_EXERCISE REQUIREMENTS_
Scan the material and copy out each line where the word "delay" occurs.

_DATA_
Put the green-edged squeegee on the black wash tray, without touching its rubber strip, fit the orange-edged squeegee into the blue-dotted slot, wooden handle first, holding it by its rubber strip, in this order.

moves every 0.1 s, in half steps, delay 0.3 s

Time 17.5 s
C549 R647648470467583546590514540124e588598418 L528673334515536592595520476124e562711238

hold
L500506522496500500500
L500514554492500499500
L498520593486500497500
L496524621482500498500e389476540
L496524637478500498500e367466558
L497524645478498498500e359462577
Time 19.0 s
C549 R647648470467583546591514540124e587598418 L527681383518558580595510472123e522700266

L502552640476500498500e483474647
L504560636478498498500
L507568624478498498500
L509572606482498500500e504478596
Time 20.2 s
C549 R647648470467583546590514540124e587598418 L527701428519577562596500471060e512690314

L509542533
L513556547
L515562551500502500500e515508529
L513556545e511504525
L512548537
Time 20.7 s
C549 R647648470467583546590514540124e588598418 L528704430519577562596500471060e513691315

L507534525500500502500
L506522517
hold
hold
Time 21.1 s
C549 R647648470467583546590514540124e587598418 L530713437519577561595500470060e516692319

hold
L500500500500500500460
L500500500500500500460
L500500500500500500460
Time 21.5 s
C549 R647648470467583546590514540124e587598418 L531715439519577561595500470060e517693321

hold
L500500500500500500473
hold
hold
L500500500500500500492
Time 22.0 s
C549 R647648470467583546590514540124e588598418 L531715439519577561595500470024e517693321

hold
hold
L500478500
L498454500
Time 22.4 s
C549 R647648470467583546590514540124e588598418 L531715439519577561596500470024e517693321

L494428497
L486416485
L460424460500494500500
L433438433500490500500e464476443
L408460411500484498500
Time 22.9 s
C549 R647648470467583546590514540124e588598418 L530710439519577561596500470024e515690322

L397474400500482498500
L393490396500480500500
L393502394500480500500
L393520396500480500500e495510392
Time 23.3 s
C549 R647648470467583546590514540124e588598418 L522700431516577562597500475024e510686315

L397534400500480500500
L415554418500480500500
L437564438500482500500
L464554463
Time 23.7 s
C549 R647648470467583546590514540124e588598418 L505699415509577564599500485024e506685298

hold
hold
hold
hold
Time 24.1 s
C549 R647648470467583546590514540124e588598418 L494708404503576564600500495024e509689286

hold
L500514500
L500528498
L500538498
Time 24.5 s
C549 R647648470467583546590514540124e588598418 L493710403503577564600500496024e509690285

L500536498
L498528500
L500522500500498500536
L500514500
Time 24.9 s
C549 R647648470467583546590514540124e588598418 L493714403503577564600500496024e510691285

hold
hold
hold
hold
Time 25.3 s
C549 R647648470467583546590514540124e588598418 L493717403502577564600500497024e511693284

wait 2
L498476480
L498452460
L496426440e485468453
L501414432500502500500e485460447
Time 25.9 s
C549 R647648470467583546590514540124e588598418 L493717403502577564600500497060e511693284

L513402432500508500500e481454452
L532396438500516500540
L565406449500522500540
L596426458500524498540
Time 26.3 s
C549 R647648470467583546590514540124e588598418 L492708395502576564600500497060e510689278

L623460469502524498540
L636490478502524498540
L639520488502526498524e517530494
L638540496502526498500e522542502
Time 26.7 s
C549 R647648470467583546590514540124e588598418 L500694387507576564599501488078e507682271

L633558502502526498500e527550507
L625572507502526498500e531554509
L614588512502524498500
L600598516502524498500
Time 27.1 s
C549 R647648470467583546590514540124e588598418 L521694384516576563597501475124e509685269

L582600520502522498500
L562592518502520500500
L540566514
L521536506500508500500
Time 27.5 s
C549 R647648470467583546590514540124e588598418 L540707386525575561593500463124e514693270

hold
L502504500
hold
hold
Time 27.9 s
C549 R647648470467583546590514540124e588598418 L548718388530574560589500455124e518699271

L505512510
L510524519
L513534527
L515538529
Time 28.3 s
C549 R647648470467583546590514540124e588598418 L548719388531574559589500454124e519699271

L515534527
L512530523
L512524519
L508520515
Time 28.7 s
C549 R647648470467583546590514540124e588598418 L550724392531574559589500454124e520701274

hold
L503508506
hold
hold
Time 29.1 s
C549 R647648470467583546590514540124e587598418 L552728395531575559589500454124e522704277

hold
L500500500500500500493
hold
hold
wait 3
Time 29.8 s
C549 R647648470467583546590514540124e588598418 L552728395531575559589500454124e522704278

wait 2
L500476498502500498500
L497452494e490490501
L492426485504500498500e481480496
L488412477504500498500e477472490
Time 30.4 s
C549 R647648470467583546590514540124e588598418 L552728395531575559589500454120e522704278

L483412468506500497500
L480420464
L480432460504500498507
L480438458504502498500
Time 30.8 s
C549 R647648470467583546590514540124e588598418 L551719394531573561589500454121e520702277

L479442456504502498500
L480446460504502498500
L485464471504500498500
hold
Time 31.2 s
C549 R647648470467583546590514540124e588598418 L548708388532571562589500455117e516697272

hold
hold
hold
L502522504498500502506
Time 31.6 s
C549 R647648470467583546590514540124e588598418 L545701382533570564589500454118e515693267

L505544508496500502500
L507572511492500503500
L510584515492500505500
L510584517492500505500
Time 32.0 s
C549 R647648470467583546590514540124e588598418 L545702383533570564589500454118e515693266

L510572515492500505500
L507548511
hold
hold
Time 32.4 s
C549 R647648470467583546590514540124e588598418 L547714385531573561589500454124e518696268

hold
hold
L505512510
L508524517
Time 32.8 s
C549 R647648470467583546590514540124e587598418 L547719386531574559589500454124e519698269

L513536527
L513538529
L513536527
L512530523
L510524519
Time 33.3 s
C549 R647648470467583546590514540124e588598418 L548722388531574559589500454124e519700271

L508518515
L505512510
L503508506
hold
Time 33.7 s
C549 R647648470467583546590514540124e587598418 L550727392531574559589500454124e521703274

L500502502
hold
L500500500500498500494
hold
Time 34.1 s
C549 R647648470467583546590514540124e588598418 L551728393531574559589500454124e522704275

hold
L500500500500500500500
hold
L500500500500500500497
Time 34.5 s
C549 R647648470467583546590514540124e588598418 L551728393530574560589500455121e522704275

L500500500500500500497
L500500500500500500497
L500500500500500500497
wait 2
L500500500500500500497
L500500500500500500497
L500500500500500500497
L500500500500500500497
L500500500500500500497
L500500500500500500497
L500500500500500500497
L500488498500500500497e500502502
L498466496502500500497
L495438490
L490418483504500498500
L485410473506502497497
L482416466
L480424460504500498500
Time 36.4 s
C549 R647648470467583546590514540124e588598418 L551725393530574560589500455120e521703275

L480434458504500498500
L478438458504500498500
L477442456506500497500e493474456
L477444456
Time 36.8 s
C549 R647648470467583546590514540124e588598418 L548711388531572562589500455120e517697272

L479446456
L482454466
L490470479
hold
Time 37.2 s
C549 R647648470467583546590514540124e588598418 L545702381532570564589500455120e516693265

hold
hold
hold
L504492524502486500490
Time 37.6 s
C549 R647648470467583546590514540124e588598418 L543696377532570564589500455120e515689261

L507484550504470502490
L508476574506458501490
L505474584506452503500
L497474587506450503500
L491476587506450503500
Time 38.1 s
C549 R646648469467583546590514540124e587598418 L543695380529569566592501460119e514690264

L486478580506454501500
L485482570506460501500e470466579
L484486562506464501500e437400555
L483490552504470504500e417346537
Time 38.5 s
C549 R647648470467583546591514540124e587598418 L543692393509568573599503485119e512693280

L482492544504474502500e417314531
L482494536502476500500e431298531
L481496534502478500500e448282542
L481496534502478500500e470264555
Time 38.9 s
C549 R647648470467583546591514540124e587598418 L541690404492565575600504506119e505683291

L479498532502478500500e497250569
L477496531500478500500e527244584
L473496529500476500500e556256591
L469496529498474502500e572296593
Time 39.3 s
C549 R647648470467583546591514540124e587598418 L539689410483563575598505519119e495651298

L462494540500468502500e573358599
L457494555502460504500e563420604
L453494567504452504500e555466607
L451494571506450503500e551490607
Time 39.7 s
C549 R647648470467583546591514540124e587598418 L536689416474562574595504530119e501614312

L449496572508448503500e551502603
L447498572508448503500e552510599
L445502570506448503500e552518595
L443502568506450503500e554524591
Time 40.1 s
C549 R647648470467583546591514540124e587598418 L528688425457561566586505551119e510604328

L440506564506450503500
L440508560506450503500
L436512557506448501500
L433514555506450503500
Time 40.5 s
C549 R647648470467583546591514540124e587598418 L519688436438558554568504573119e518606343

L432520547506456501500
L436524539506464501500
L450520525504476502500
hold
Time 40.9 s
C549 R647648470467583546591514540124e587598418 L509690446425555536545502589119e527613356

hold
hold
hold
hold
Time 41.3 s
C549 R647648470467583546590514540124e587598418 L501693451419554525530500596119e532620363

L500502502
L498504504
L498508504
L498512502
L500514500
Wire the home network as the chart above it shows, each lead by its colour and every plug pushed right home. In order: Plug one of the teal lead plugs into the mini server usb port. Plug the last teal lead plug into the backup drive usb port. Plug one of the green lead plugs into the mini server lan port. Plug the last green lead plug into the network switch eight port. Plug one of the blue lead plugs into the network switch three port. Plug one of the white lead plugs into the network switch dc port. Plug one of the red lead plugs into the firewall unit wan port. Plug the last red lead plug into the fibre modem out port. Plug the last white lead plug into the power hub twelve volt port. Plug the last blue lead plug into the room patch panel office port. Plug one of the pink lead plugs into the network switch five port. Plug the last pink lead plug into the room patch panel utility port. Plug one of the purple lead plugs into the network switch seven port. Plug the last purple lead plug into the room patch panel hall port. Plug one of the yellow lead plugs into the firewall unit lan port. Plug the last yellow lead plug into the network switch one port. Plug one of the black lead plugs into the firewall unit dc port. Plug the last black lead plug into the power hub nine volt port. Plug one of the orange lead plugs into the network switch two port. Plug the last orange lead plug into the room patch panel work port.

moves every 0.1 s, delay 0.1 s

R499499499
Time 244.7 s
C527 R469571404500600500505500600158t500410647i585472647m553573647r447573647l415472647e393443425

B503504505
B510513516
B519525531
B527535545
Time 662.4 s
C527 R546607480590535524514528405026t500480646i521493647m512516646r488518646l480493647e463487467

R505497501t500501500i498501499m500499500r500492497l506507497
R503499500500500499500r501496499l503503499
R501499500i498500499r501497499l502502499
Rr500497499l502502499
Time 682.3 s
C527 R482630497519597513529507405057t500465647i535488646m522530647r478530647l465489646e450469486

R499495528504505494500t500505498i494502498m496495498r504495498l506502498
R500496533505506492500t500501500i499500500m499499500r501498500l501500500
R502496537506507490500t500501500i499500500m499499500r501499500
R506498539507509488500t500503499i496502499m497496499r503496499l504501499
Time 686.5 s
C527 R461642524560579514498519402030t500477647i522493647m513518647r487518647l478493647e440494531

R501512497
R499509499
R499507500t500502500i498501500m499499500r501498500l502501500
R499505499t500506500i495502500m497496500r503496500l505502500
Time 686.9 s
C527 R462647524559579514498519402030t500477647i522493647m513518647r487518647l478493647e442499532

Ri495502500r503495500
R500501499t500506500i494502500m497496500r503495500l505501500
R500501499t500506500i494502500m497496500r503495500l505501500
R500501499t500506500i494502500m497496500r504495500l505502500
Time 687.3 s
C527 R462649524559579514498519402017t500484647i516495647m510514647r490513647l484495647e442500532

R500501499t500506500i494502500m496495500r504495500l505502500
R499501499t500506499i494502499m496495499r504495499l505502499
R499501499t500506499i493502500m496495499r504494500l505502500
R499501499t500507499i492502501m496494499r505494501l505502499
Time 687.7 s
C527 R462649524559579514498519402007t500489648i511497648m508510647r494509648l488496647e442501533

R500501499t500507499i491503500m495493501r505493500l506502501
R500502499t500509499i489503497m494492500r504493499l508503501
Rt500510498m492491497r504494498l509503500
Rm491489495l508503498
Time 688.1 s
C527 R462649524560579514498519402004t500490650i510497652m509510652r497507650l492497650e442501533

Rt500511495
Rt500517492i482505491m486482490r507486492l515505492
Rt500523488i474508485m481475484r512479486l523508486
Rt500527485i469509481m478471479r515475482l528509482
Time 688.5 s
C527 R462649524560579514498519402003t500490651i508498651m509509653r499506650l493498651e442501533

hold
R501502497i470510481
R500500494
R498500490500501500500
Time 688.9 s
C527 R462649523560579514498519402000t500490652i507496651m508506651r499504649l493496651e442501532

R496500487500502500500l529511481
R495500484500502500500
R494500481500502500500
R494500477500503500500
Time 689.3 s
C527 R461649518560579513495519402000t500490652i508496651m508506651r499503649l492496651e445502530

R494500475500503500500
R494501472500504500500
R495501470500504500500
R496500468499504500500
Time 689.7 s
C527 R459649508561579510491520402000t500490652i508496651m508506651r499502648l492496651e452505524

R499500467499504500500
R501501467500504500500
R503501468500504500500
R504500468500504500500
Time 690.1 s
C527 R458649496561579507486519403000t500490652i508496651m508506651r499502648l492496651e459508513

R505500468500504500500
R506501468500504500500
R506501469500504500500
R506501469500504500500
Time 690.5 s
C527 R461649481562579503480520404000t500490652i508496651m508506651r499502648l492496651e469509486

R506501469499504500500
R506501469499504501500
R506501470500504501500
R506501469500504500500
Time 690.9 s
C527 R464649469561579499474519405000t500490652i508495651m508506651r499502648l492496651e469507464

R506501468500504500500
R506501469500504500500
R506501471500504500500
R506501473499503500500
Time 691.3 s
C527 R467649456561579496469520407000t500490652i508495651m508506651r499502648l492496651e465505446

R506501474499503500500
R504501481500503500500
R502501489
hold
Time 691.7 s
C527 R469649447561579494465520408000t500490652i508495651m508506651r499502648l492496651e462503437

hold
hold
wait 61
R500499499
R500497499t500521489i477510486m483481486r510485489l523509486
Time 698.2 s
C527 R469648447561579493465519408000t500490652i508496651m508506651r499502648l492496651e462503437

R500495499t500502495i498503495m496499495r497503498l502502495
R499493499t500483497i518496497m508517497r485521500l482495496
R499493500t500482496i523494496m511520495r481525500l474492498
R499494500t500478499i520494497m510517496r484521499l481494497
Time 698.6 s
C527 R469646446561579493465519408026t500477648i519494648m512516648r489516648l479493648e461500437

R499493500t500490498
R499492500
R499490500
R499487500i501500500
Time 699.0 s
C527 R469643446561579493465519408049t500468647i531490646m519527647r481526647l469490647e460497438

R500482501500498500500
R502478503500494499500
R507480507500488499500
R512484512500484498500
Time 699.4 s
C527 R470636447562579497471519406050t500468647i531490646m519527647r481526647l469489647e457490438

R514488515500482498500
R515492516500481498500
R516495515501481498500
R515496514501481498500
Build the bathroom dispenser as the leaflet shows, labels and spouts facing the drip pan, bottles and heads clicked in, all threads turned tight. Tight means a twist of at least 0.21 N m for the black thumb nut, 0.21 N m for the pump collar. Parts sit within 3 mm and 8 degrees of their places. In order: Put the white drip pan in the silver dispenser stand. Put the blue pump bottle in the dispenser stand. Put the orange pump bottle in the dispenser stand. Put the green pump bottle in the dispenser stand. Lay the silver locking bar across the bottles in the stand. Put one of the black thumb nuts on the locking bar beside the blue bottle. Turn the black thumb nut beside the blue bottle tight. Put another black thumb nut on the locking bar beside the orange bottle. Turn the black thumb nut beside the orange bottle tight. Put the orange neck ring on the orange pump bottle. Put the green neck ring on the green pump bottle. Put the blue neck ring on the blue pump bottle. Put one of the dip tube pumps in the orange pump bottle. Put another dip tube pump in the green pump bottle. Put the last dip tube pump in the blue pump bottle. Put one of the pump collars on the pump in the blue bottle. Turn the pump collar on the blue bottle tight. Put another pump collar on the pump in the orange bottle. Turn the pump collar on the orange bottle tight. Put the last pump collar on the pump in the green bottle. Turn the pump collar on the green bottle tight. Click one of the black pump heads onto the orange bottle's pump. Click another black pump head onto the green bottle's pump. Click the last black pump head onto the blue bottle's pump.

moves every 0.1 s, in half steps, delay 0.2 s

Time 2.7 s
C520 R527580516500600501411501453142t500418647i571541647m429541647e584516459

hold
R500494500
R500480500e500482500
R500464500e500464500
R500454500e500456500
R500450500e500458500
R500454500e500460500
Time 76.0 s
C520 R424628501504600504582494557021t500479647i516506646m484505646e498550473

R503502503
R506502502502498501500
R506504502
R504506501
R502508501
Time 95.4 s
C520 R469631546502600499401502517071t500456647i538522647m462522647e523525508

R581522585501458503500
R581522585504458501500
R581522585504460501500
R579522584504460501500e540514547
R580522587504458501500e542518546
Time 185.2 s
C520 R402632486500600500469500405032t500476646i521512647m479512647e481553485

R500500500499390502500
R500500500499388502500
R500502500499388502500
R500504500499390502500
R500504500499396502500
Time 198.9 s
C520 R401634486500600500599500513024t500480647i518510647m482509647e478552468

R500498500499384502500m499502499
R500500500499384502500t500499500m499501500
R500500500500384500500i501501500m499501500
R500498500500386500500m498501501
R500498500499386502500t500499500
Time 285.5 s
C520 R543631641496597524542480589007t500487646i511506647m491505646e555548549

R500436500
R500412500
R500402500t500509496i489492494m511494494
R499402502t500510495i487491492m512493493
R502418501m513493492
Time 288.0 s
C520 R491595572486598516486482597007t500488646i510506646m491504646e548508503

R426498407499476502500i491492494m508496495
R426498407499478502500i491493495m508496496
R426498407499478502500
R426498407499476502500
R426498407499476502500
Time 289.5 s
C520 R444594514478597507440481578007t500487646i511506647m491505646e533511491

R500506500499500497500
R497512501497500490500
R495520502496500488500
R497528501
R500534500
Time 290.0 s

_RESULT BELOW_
moves every 0.1 s, in half steps, delay 0.3 s
moves every 0.1 s, delay 0.1 s
moves every 0.1 s, in half steps, delay 0.2 s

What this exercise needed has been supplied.